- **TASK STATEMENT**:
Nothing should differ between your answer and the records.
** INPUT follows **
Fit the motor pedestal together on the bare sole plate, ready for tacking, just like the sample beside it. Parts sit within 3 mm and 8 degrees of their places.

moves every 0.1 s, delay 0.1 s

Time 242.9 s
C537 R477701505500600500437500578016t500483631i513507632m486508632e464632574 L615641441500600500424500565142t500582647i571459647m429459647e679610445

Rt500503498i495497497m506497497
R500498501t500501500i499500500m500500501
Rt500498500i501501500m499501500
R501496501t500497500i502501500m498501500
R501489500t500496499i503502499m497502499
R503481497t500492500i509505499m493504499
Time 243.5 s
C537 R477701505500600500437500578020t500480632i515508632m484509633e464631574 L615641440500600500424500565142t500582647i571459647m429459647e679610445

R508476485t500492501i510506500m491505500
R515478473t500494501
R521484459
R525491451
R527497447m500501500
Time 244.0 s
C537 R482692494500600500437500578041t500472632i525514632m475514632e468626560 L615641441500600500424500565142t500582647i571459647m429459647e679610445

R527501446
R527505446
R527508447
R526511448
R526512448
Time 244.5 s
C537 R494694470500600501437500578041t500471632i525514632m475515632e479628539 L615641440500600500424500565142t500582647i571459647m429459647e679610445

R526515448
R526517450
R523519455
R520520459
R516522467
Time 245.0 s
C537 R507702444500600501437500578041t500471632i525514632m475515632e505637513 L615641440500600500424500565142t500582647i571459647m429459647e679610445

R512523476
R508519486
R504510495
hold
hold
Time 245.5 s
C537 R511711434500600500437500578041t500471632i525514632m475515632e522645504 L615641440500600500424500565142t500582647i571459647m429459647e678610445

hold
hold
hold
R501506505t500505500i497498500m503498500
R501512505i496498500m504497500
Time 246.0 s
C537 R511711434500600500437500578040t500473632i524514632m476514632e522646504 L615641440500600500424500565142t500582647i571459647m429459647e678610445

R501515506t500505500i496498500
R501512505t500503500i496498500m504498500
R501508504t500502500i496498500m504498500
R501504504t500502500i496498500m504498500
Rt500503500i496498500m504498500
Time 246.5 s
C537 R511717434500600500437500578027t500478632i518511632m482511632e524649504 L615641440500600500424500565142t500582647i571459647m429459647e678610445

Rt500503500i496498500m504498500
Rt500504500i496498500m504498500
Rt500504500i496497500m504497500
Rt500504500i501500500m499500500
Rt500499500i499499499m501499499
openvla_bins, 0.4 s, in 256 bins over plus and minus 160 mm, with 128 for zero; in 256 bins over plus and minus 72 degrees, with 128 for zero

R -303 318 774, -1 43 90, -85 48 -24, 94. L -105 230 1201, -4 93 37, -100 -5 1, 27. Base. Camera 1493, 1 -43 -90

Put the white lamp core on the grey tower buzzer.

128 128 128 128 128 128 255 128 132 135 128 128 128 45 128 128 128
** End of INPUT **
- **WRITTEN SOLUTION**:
Fit the motor pedestal together on the bare sole plate, ready for tacking, just like the sample beside it. Parts sit within 3 mm and 8 degrees of their places.

moves every 0.1 s, delay 0.1 s

Time 242.9 s
C537 R477701505500600500437500578016t500483631i513507632m486508632e464632574 L615641441500600500424500565142t500582647i571459647m429459647e679610445

Rt500503498i495497497m506497497
R500498501t500501500i499500500m500500501
Rt500498500i501501500m499501500
R501496501t500497500i502501500m498501500
R501489500t500496499i503502499m497502499
R503481497t500492500i509505499m493504499
Time 243.5 s
C537 R477701505500600500437500578020t500480632i515508632m484509633e464631574 L615641440500600500424500565142t500582647i571459647m429459647e679610445

R508476485t500492501i510506500m491505500
R515478473t500494501
R521484459
R525491451
R527497447m500501500
Time 244.0 s
C537 R482692494500600500437500578041t500472632i525514632m475514632e468626560 L615641441500600500424500565142t500582647i571459647m429459647e679610445

R527501446
R527505446
R527508447
R526511448
R526512448
Time 244.5 s
C537 R494694470500600501437500578041t500471632i525514632m475515632e479628539 L615641440500600500424500565142t500582647i571459647m429459647e679610445

R526515448
R526517450
R523519455
R520520459
R516522467
Time 245.0 s
C537 R507702444500600501437500578041t500471632i525514632m475515632e505637513 L615641440500600500424500565142t500582647i571459647m429459647e679610445

R512523476
R508519486
R504510495
hold
hold
Time 245.5 s
C537 R511711434500600500437500578041t500471632i525514632m475515632e522645504 L615641440500600500424500565142t500582647i571459647m429459647e678610445

hold
hold
hold
R501506505t500505500i497498500m503498500
R501512505i496498500m504497500
Time 246.0 s
C537 R511711434500600500437500578040t500473632i524514632m476514632e522646504 L615641440500600500424500565142t500582647i571459647m429459647e678610445

R501515506t500505500i496498500
R501512505t500503500i496498500m504498500
R501508504t500502500i496498500m504498500
R501504504t500502500i496498500m504498500
Rt500503500i496498500m504498500
Time 246.5 s
C537 R511717434500600500437500578027t500478632i518511632m482511632e524649504 L615641440500600500424500565142t500582647i571459647m429459647e678610445

Rt500503500i496498500m504498500
Rt500504500i496498500m504498500
Rt500504500i496497500m504497500
Rt500504500i501500500m499500500
Rt500499500i499499499m501499499
openvla_bins, 0.4 s, in 256 bins over plus and minus 160 mm, with 128 for zero; in 256 bins over plus and minus 72 degrees, with 128 for zero

R -303 318 774, -1 43 90, -85 48 -24, 94. L -105 230 1201, -4 93 37, -100 -5 1, 27. Base. Camera 1493, 1 -43 -90

Put the white lamp core on the grey tower buzzer.

128 128 128 128 128 128 255 128 132 135 128 128 128 45 128 128 128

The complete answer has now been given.